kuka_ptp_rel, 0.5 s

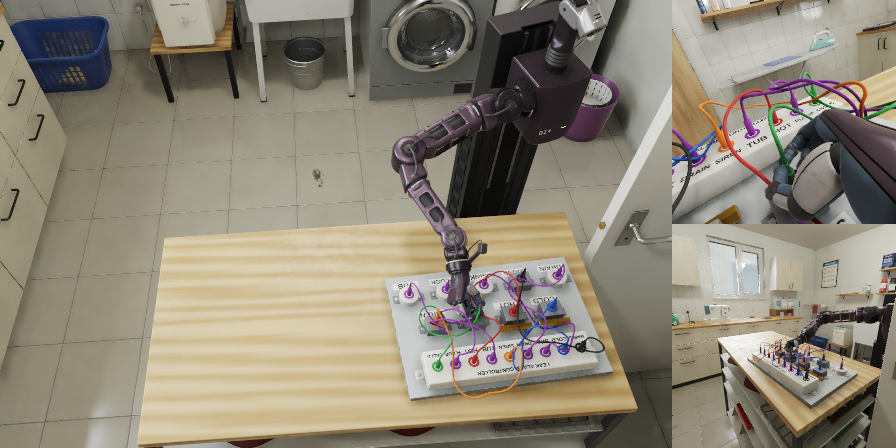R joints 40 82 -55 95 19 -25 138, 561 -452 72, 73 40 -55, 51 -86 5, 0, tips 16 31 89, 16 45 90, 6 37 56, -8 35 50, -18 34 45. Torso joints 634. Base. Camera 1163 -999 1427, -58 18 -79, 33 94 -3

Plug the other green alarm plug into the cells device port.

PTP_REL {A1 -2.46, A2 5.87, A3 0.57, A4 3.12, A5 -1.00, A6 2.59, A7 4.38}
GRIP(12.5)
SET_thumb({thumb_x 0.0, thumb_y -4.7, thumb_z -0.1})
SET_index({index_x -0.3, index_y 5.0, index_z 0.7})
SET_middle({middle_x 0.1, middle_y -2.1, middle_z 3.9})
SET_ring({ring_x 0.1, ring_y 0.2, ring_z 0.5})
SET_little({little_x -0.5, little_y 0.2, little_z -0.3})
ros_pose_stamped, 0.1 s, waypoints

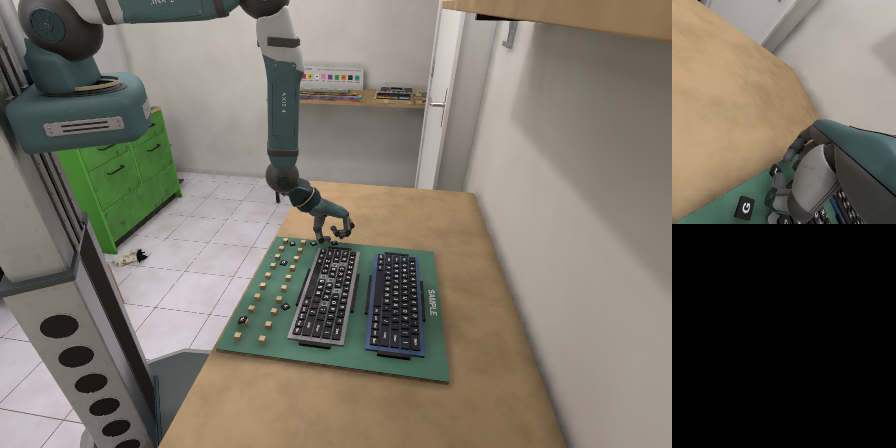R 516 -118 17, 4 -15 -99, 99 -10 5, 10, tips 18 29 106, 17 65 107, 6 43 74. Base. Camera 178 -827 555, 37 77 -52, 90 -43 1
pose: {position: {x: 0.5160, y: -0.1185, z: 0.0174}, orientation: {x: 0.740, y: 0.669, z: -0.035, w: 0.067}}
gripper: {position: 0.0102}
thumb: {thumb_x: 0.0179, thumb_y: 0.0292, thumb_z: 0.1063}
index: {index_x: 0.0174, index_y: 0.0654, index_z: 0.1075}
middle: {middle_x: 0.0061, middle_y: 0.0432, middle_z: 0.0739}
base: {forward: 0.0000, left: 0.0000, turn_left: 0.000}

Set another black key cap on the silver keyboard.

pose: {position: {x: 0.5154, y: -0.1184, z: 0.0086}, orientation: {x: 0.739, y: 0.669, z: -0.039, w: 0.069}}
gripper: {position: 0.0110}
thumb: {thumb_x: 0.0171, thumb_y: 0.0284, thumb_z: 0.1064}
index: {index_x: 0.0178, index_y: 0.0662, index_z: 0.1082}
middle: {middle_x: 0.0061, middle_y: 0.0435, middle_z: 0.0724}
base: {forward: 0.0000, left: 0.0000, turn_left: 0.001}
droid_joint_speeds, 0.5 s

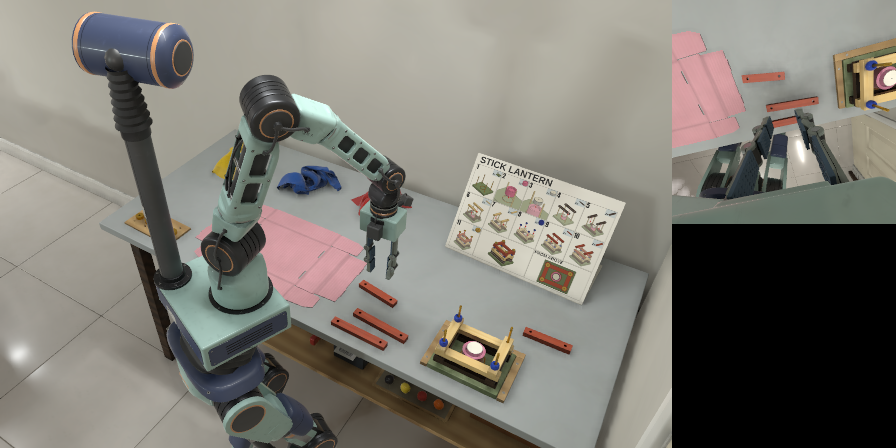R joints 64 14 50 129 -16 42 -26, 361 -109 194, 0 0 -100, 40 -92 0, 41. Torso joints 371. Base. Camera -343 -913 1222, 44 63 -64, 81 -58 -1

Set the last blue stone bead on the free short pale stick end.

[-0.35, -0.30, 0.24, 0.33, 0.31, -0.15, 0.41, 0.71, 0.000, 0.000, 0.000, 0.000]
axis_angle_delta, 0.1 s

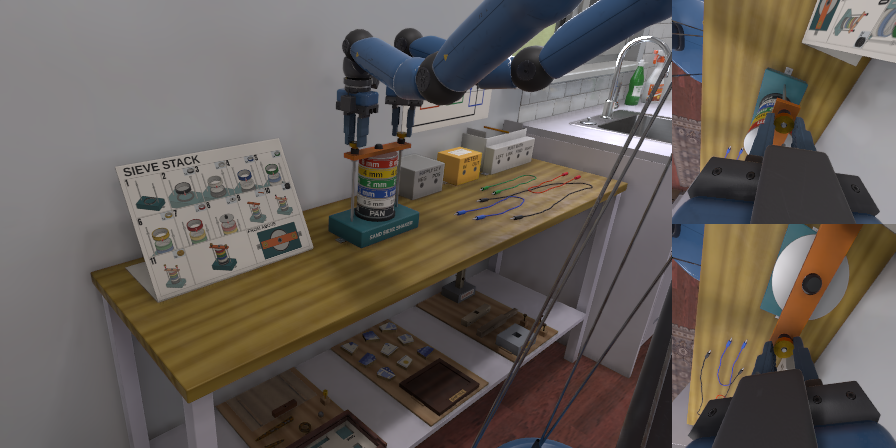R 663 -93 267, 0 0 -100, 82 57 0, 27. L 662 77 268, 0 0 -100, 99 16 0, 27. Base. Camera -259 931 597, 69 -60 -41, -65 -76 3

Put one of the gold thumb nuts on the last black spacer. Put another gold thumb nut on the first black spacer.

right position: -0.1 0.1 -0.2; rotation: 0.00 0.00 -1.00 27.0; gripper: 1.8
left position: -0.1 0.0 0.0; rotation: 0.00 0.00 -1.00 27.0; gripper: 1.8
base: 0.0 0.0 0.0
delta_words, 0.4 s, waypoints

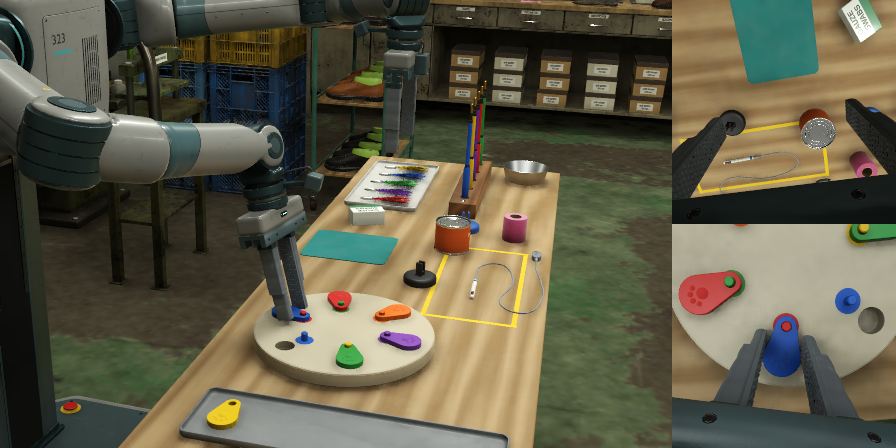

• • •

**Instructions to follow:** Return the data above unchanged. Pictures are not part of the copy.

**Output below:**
kuka_ptp_rel, 0.5 s

R joints 40 82 -55 95 19 -25 138, 561 -452 72, 73 40 -55, 51 -86 5, 0, tips 16 31 89, 16 45 90, 6 37 56, -8 35 50, -18 34 45. Torso joints 634. Base. Camera 1163 -999 1427, -58 18 -79, 33 94 -3

Plug the other green alarm plug into the cells device port.

PTP_REL {A1 -2.46, A2 5.87, A3 0.57, A4 3.12, A5 -1.00, A6 2.59, A7 4.38}
GRIP(12.5)
SET_thumb({thumb_x 0.0, thumb_y -4.7, thumb_z -0.1})
SET_index({index_x -0.3, index_y 5.0, index_z 0.7})
SET_middle({middle_x 0.1, middle_y -2.1, middle_z 3.9})
SET_ring({ring_x 0.1, ring_y 0.2, ring_z 0.5})
SET_little({little_x -0.5, little_y 0.2, little_z -0.3})
ros_pose_stamped, 0.1 s, waypoints

R 516 -118 17, 4 -15 -99, 99 -10 5, 10, tips 18 29 106, 17 65 107, 6 43 74. Base. Camera 178 -827 555, 37 77 -52, 90 -43 1
pose: {position: {x: 0.5160, y: -0.1185, z: 0.0174}, orientation: {x: 0.740, y: 0.669, z: -0.035, w: 0.067}}
gripper: {position: 0.0102}
thumb: {thumb_x: 0.0179, thumb_y: 0.0292, thumb_z: 0.1063}
index: {index_x: 0.0174, index_y: 0.0654, index_z: 0.1075}
middle: {middle_x: 0.0061, middle_y: 0.0432, middle_z: 0.0739}
base: {forward: 0.0000, left: 0.0000, turn_left: 0.000}

Set another black key cap on the silver keyboard.

pose: {position: {x: 0.5154, y: -0.1184, z: 0.0086}, orientation: {x: 0.739, y: 0.669, z: -0.039, w: 0.069}}
gripper: {position: 0.0110}
thumb: {thumb_x: 0.0171, thumb_y: 0.0284, thumb_z: 0.1064}
index: {index_x: 0.0178, index_y: 0.0662, index_z: 0.1082}
middle: {middle_x: 0.0061, middle_y: 0.0435, middle_z: 0.0724}
base: {forward: 0.0000, left: 0.0000, turn_left: 0.001}
droid_joint_speeds, 0.5 s

R joints 64 14 50 129 -16 42 -26, 361 -109 194, 0 0 -100, 40 -92 0, 41. Torso joints 371. Base. Camera -343 -913 1222, 44 63 -64, 81 -58 -1

Set the last blue stone bead on the free short pale stick end.

[-0.35, -0.30, 0.24, 0.33, 0.31, -0.15, 0.41, 0.71, 0.000, 0.000, 0.000, 0.000]
axis_angle_delta, 0.1 s

R 663 -93 267, 0 0 -100, 82 57 0, 27. L 662 77 268, 0 0 -100, 99 16 0, 27. Base. Camera -259 931 597, 69 -60 -41, -65 -76 3

Put one of the gold thumb nuts on the last black spacer. Put another gold thumb nut on the first black spacer.

right position: -0.1 0.1 -0.2; rotation: 0.00 0.00 -1.00 27.0; gripper: 1.8
left position: -0.1 0.0 0.0; rotation: 0.00 0.00 -1.00 27.0; gripper: 1.8
base: 0.0 0.0 0.0
delta_words, 0.4 s, waypoints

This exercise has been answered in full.